バイドゥのSDKにバックドア機能――バイドゥは「修正を完了した」とコメント

[田中聡，ITmedia]

　中国バイドゥのAndroid用SDK（ソフトウェア開発キット）「Moplus」に、バックドア機能が実装されているという調査リポートを、トレンドマイクロが11月6日に発表した。

　バックドアとは「裏口」「勝手口」を意味する言葉で、セキュリティ対策を回避し、ユーザーの許可なしに遠隔操作を可能にする機能のこと。Moplusのバックドアにより、Android端末をインターネットに接続するだけで、「フィッシングサイトへの誘導」「任意の連絡先の追加」「偽のショート・メッセージ・サービス（SMS）送信」「リモートサーバへのローカルファイルのアップロード」「アプリをAndroid端末にインストール」を実行される恐れがあるという。

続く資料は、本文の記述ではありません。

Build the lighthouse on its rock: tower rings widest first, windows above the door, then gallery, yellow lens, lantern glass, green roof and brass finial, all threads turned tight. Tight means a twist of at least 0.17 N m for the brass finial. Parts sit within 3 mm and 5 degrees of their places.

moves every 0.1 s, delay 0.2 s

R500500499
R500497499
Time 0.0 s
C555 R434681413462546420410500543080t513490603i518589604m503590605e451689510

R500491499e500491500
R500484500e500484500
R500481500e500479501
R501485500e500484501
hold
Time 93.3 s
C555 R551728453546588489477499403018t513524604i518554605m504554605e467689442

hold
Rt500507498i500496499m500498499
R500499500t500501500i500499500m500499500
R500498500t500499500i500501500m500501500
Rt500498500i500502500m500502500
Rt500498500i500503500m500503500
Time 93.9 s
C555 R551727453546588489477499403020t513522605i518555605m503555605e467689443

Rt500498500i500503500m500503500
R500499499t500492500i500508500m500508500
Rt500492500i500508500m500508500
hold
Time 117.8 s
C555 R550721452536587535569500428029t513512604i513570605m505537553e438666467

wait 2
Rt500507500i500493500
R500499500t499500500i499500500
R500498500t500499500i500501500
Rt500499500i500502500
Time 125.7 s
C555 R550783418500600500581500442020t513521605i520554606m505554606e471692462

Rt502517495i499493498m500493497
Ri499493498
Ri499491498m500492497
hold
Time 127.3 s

　トレンドマイクロの調査によると、Moplus SDKは多くのアプリに使われており、1億人のAndroidユーザーが影響を受けた恐れがあるという。また不正プログラムが既にMoplus SDKを利用していることも判明したとのこと。同社が、Android 6.0を搭載した「Nexus 6」で、Moplus SDKを取り入れた「Baidu Map」を起動したところ、不正なサービス「bdservice_v1」が常時バックグラウンドで動作し、端末に連絡先が追加されていく様子が確認できたという。

トレンドマイクロが確認した、Moplus SDKを利用したアプリ（写真＝左）。「Nexus 6」に連絡先が勝手に追加されている様子（写真＝右）

　本件についてバイドゥジャパンがコメントを発表。Android向け「Simeji」アプリにはMoplus SDKは使用していないという。またバイドゥ本社が、10月30日にMoplus SDKの脆弱（ぜいじゃく）性について対応し、修正が完了したこともあわせて発表。更新したアプリはGoogle Playに提出しており、承認も得ているとしている。